How will this be solved via the use of complex numbers (angle bisector)?

Question

In the quadrilateral ABCD, side AD is equal to side BC, and lines AD and BC intersect at point E. Points M and N are the midpoints of sides AB and CD, respectively. Prove that the segment MN is parallel to the bisector of $\angle{AEB}$

This has a very "easy" synthetic solution which involves constructing the midpoint of lets say diagonal AC and doing further reasoning which will not be included in this post.

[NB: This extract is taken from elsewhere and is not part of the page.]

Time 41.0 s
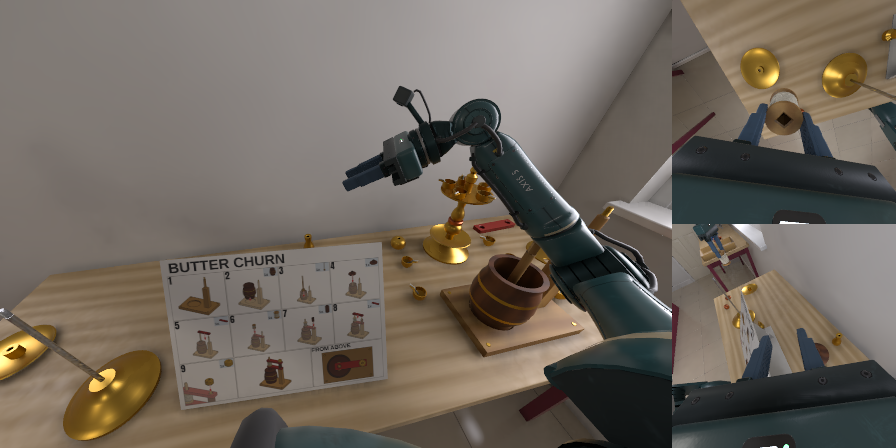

I personally don't like this solution as it is very hard to find without previously encountering such problems and not quite intuitive.

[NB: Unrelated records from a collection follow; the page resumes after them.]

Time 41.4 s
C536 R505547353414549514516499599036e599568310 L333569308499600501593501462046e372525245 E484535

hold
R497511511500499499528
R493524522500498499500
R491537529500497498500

I have tried using polar coordinates to encode the angle bisector condition but I am not sure how to do so for the equal segments and further finish the problem.

I will be very grateful if someone provides me a hint or even a solution :D (any analytic approach would do I just figured out complex was the most suitable)

Answer 1

Here is a "natural" solution using analytic geometry.

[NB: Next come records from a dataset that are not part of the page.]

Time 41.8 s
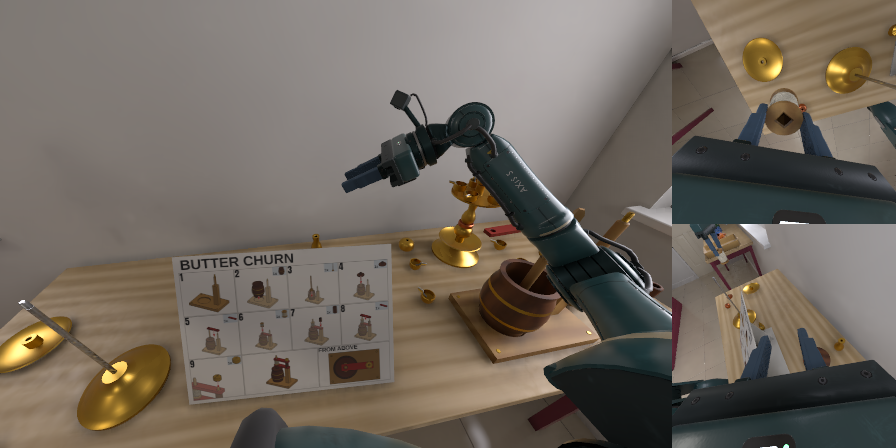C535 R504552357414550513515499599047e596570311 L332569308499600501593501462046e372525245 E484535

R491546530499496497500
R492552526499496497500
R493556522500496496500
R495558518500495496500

Take $E$ as the origin, and the line bissector of angle $E$ as the $x$-axis of coordinates (and, of course the second axis directly orthogonal to the first one in $E$).

Lines $EDA$ and $ECB$ have equations $y=+ax, \ y=-ax$ resp. for a certain constant $a$.

Let $A(x_A,y_A=ax_A)$, etc...

Remark : we can assume WLOG that :

$$x_A>x_D>0 \ \ \text{and} \ \ x_B>x_C>0 \tag{0}$$

Our parallelism issue boils down to check that $M$ and $N$ have the same ordinates.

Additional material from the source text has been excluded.